Sur la demande au titre du préjudice moral :
Madame [B] sollicite la condamnation de la SCI MPP IMMO à lui payer la somme de 3.000,00 € en réparation de son préjudice moral en raison du caractère abusif du congé délivré. Elle soutient vivre dans la crainte de devoir quitter un logement dans lequel elle s’est investi sans solution de relogement et alors qu’elle a toujours srupuleusement honoré le règlement de son loyer.
Ainsi que cela a déjà été observé précédemment, l’enjeu de cette audience était important pour la bailleresse puisqu’elle pouvait faire valoir la résiliation du contrat de bail et demander l’expulsion de sa locataire.
Son absence non justifiée à l’audience laisse présumer qu’elle était parfaitement informée du caractère infondée de son congé. Pour autant, elle n’a pas pris le soin de se désister de celui-ci laissant sa locataire poursuivre la procédure, laissant cette dernière dans l’incertitude sur son maintien dans les lieux loués.

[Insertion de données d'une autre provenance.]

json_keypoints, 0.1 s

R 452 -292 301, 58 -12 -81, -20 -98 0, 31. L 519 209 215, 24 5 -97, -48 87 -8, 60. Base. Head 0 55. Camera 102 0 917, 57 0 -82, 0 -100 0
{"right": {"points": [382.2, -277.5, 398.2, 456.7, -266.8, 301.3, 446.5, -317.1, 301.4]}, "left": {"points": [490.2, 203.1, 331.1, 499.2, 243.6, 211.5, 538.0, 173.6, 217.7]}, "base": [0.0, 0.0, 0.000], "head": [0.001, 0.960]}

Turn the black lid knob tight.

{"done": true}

Il sera donc fait droit à la demande de dommages et intérêts en réparation de son préjudice moral à hauteur de la somme de 1.200,00 €.
Sur les autres demandes :
Sur l’article 700 du CPC et les dépens :
Aux termes des articles 696 et 700 du code de procédure civile la partie perdante est condamnée aux dépens et à payer à l’autre partie une somme au titre des frais exposés et non compris dans les dépens. Le juge tient compte de l’équité ou de la situation économique de la partie condamnée, il peut, même d’office dispenser la partie perdante de tout paiement.
En l’espèce, la SCI MPP IMMO sera condamnée à l’ensemble des dépens.
Aucun motif d’équité commande d’écarter les dispositions de l’article 700 du code de procédure civile et la SCI MPP IMMO sera donc condamnée à ce titre à payer la somme de 1.200,00 €.
PAR CES MOTIFS :
Le Tribunal, statuant publiquement, par mise à disposition au Greffe, par jugement réputé contradictoire et en premier ressort,
Vu les articles 9 du code de procédure civile et 1352 du code civil,
Vu la loi du 6 juillet 1989 dans sa version applicable à la signature du contrat de bail,
CONSTATE que le congé délivré par la SCI MPP IMMO le 23 janvier 2025 était dépourvu d’un motif légitime et sérieux ;
En conséquence,
PRONONCE la nullité dudit congé ;
CONDAMNE la SCI MPP IMMO à payer à Madame [M] [B] la somme de 1.200,00 € à titre de dommages et intérêts en réparation de son préjudice moral ;
REJETTE toute autre demande ;
CONDAMNE la SCI MPP IMMO aux entiers dépens ;
CONDAMNE la SCI MPP IMMO à payer à Madame [M] [B] la somme de 1.200,00 € en application de l’article 700 du code de procédure civile.